一股药香瞬间充斥在崔云昭鼻尖,惹得她脸更红。
“不过是小伤,不碍事。”
霍檀却摇了摇头。
他微微抬起头看向崔云昭,神情很专注,也很认真。
那一双灿若星河的眸子里仿佛有一片没有尽头的星海,引得人沉醉其间。
“伤在娘子手,疼惜在我心。”
霍檀的声音在崔云昭耳畔萦绕,烫红了她的耳垂。
他动作轻柔,认真,一点点给崔云昭那微不足道的小伤上药。
“以后娘子还是仔细一些,”霍檀叹息道,“否则我真的不敢放娘子出门了。”
“娘子受伤了,我可是会心疼的。”
1王政不纲,权反在下,下凌上替,祸乱相寻。出自清朝史学家赵羿。
第30章
崔云昭被他这话说得, 几乎面红耳赤。
她感受着手心里的麻痒,斥道:“胡说什么话,油嘴滑舌的。”
霍檀没有回答, 他正认真给她上药,等右手上完了, 他才道:“左手与我看看。”
崔云昭左手心也有小伤,本不想给他看,闻言却见他神色认真, 便还是把手伸了出来。
“多大点事啊。”她喃喃自语。
等药都上完了, 霍檀才玩笑似地说:“娘子怎么伤到了手心?可是谁惹娘子不痛快了?”
崔云昭抬起眼眸,忽然似笑非笑看他。
不知道为何, 霍檀只觉得背后发凉。
“是呢, 谁惹我不痛快了?”
崔云昭这般呢喃一句, 便收回手, 用指腹慢慢把金疮药揉进伤口里。
霍檀看她动作, 才道:“伤口不大, 也不用包扎, 晚上洗漱过后再上一次药,明日就能好了。”
“娘子以后小心着些。”
崔云昭应了一声, 瞧着倒是听话。
这会儿时辰有些晚了, 梨青进来问了一句, 崔云昭就说要开饭。
等饭菜端上来,崔云昭才同霍檀道:“也不知道郎君喜欢吃什么,只叫桃绯备了一只烧鸡, 另外切了些水晶脍, 让巧婆子炒的菜, 郎君若是不喜, 可同我说。”
霍檀见这一桌四个菜,已经很是丰盛了,不由笑道:“我什么都吃,没有忌口,也没什么喜好,娘子选你爱吃的让厨娘做便是了。”
崔云昭点点头,两个人就开始沉默吃饭。
吃了一回儿,崔云昭见霍檀已经放松下来,才开口:“说起来,今日出门去白鹤书院时,倒是碰到了郎君在巡防。”

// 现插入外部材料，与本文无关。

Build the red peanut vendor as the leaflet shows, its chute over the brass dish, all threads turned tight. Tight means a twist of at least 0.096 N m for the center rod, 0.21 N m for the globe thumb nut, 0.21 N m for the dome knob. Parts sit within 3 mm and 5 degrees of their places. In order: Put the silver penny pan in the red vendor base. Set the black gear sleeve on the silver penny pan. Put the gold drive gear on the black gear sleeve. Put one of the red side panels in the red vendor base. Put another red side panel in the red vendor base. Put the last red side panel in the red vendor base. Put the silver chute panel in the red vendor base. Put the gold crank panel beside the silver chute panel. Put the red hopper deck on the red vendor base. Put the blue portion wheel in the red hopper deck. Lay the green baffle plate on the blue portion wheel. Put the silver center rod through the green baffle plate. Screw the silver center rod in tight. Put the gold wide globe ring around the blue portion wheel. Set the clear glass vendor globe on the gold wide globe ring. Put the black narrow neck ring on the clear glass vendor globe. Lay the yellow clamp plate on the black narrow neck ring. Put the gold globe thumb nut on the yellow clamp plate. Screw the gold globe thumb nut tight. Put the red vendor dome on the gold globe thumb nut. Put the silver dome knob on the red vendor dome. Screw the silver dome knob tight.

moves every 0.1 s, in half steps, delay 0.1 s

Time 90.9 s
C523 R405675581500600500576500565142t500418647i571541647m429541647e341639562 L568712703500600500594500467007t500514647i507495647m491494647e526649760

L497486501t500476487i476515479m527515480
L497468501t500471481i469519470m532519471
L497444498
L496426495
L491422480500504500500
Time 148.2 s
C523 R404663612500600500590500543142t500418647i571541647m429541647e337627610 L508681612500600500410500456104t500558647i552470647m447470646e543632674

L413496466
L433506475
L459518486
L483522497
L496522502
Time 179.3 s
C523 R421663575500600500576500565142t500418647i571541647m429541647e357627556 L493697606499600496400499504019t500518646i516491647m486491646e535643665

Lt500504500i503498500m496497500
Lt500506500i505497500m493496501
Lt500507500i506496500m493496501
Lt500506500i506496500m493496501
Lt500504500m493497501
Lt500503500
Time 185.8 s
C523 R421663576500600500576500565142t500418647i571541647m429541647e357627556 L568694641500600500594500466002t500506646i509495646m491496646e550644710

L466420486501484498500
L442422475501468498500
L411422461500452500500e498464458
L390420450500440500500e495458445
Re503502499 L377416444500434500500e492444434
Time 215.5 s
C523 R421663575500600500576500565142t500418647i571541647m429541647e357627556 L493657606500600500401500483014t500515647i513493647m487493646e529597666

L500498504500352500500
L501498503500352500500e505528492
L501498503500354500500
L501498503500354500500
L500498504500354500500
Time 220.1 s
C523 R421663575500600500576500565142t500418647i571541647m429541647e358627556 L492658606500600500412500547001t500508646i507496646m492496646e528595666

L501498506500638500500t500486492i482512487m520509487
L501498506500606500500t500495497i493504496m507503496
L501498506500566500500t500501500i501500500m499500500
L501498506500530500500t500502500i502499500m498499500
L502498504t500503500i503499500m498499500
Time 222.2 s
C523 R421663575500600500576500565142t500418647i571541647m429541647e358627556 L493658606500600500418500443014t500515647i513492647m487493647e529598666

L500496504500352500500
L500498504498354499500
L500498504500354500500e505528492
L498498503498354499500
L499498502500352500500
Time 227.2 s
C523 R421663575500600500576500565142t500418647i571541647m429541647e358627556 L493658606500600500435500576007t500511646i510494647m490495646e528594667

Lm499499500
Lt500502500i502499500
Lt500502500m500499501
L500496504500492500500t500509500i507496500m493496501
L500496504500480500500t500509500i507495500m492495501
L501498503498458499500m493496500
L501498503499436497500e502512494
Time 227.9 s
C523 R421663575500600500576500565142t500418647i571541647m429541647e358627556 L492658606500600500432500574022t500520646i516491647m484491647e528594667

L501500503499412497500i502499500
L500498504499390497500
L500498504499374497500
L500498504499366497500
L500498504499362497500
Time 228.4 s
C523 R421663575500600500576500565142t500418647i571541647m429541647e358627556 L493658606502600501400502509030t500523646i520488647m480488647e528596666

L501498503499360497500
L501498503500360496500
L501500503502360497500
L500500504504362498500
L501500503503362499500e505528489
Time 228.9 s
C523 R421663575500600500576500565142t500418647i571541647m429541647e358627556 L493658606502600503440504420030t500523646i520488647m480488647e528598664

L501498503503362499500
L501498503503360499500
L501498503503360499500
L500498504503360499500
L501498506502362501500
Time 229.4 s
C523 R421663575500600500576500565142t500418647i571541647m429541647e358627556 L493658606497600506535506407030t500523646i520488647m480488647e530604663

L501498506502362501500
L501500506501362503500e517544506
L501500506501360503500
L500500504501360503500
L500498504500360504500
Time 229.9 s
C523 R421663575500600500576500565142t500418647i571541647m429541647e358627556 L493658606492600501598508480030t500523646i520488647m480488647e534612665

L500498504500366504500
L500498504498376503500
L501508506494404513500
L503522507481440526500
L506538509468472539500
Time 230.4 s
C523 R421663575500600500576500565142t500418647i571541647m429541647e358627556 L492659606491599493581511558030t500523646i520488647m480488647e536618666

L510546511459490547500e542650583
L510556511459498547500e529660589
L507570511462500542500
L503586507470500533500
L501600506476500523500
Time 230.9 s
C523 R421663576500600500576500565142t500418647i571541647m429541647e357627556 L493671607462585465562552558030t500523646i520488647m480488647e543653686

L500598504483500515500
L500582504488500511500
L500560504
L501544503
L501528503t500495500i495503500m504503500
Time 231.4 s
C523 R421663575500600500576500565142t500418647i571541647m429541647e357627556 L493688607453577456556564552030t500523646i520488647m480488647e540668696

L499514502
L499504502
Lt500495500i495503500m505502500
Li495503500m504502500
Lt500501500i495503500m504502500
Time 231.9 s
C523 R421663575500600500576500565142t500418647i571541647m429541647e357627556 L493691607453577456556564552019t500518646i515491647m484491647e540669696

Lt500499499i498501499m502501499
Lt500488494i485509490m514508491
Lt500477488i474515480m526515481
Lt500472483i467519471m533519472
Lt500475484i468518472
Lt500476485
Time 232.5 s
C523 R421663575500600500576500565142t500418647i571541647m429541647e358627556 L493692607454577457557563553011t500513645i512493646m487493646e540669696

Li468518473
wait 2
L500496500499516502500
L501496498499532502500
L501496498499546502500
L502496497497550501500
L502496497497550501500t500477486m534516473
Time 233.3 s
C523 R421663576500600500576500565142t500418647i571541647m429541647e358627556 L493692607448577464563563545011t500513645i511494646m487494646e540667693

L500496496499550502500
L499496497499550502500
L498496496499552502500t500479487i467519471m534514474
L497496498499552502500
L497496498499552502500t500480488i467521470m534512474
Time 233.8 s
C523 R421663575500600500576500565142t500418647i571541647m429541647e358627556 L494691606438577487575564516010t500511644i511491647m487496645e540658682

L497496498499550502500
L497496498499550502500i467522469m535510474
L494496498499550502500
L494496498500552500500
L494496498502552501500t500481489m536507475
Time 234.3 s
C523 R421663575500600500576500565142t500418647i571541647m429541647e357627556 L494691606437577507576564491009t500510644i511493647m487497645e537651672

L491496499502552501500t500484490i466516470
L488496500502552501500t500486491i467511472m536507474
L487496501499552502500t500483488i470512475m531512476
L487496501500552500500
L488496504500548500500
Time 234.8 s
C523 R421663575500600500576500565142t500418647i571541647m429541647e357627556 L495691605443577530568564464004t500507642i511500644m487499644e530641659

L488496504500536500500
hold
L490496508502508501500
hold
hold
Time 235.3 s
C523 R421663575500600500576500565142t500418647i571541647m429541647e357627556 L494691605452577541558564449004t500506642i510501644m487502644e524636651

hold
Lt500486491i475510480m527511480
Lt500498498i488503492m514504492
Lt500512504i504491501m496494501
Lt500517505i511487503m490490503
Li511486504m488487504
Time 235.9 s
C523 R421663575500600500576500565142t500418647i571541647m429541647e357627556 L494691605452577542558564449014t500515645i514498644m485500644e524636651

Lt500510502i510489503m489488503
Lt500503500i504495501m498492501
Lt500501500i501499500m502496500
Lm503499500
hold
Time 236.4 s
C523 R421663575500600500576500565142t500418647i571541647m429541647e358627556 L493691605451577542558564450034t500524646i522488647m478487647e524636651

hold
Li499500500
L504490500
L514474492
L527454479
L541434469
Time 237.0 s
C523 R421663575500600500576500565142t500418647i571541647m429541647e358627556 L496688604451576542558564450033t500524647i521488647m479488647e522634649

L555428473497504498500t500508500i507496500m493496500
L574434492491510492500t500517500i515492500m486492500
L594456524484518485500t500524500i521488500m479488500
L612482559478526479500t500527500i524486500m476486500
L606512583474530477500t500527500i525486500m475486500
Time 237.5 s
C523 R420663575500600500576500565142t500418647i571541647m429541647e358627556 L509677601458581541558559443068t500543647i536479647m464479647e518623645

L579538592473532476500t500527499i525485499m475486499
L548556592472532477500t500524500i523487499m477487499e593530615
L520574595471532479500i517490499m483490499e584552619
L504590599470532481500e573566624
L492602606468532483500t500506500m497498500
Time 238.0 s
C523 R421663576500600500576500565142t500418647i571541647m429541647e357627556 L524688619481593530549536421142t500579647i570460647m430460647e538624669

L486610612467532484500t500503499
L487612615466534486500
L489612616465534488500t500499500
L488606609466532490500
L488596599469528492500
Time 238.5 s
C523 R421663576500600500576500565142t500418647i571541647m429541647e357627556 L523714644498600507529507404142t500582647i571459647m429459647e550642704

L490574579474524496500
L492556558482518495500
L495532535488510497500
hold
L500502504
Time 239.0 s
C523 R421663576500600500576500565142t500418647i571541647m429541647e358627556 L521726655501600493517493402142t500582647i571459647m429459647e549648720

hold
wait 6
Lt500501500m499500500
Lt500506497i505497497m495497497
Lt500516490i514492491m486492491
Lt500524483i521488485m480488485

霍檀捏着筷子的手很稳,他咽下口里的饭,然后说:“正是,今日也不知怎的,突然派我去巡城。”
“我瞧着,郎君带了一押人,其中就有那个白小川。”
白小川此人确实不太像是霍檀能选出来的精兵,旁人见了,也会问上一句,故而崔云昭这么一问,霍檀倒是不怎么惊讶,也似乎没有起疑。
“今日刚好轮到他们那一押。”
“娘子对他倒是记忆深刻。”霍檀抬眸看了崔云昭一眼。
他眼神很深邃,有一种夺人心弦的锋锐。
崔云昭没有被他唬住,甚至抬眸冲他笑了笑:“那位白长行,实在不像是郎君会喜欢的类型。”
“因着好奇,所以我随口问问。”
只一句话,就把他的疑惑说清了。
崔云昭看起来气定神闲,但全副心神都紧绷着,她能清晰听到自己的心跳声。
霍檀目光下移,落在她微微有些颤抖的手上。
“娘子,既然只是随口问问,你紧张什么?”
霍檀的声音很低,烫的崔云昭受伤一抖,差点没把筷子扔到桌上。
她并非紧张,她只是太过关切,以至于失去了平常心。
她太想要知道答案了。
但重回十年前,一切都还只是萌芽,她想要直接询问到事情的真相并无可能。
那种未知的滋味太过难熬,甚至会让人产生恐惧。
所以崔云昭想尽一切办法查到真相,她也不放弃任何的可能和机会。
霍檀见崔云昭一下子失了神,也不由正色起来,收起了脸上玩世不恭的笑。
他放下筷子,认真看向崔云昭。
“娘子想听什么话呢?”
他没有再问崔云昭为何如此关注白小川,只问她想问什么。
崔云昭垂下了眼眸,不去同他深邃的眉眼对视。
“那郎君便说说是如何看待白小川的吧。”
霍檀应了一声,他想了想,才开口:“当时部中缺人,有几名长行伤病退守,而白小川的部几乎全军覆没,人数正合适,上峰下令之后,我便把剩下的人全部收编。”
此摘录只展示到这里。